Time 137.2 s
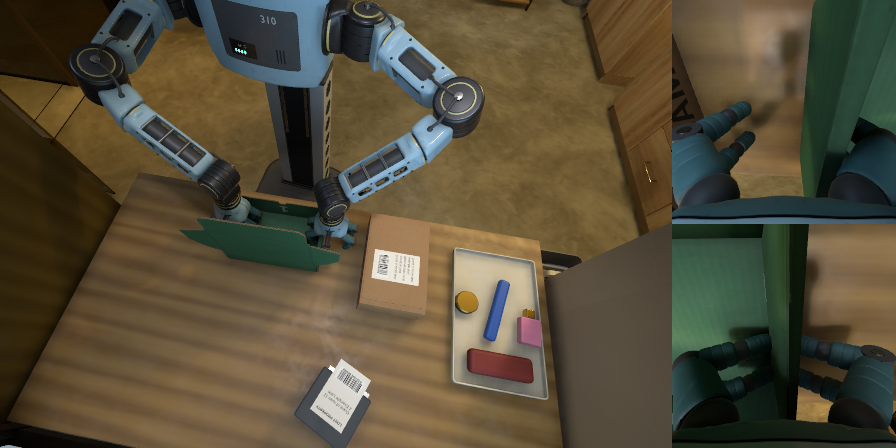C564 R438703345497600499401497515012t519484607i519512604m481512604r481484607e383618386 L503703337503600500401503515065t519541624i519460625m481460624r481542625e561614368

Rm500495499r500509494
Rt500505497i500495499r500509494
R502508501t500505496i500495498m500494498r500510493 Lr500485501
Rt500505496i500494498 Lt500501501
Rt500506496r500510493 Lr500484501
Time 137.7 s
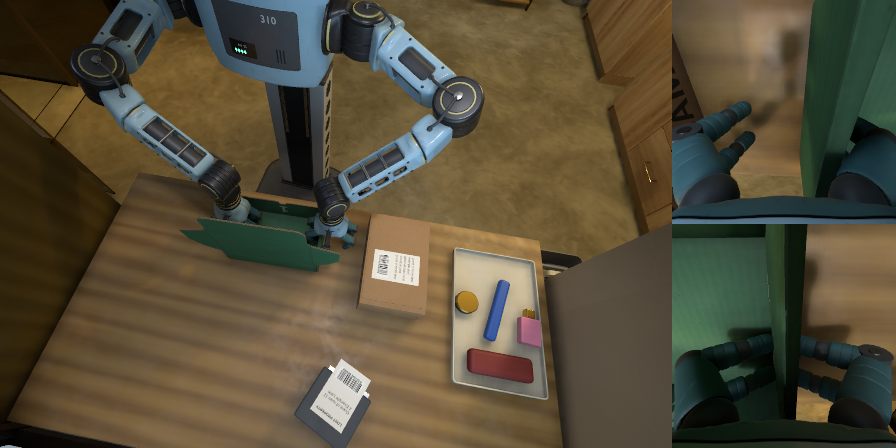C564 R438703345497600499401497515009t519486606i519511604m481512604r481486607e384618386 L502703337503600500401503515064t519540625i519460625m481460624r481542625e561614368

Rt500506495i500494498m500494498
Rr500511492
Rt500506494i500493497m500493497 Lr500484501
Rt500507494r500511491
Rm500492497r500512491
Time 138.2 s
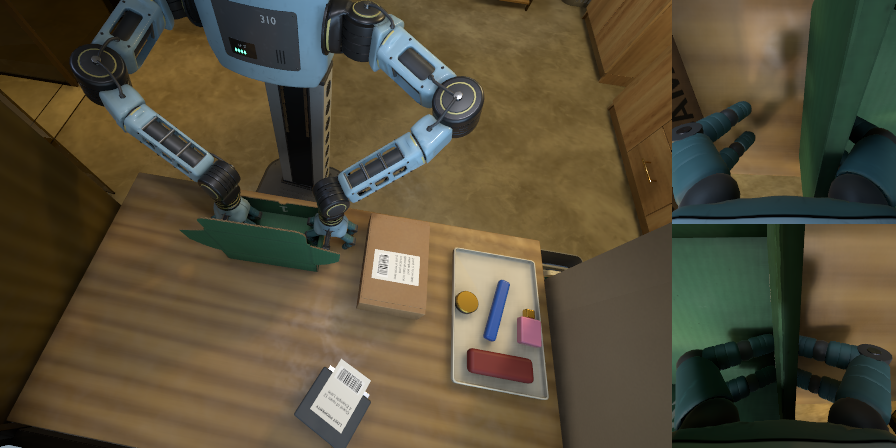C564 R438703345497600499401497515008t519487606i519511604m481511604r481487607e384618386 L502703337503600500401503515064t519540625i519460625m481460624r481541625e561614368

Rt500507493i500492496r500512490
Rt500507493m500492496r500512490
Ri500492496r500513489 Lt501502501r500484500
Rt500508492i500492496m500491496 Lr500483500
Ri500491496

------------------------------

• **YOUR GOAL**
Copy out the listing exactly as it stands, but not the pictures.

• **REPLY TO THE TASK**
Time 137.2 s
C564 R438703345497600499401497515012t519484607i519512604m481512604r481484607e383618386 L503703337503600500401503515065t519541624i519460625m481460624r481542625e561614368

Rm500495499r500509494
Rt500505497i500495499r500509494
R502508501t500505496i500495498m500494498r500510493 Lr500485501
Rt500505496i500494498 Lt500501501
Rt500506496r500510493 Lr500484501
Time 137.7 s
C564 R438703345497600499401497515009t519486606i519511604m481512604r481486607e384618386 L502703337503600500401503515064t519540625i519460625m481460624r481542625e561614368

Rt500506495i500494498m500494498
Rr500511492
Rt500506494i500493497m500493497 Lr500484501
Rt500507494r500511491
Rm500492497r500512491
Time 138.2 s
C564 R438703345497600499401497515008t519487606i519511604m481511604r481487607e384618386 L502703337503600500401503515064t519540625i519460625m481460624r481541625e561614368

Rt500507493i500492496r500512490
Rt500507493m500492496r500512490
Ri500492496r500513489 Lt501502501r500484500
Rt500508492i500492496m500491496 Lr500483500
Ri500491496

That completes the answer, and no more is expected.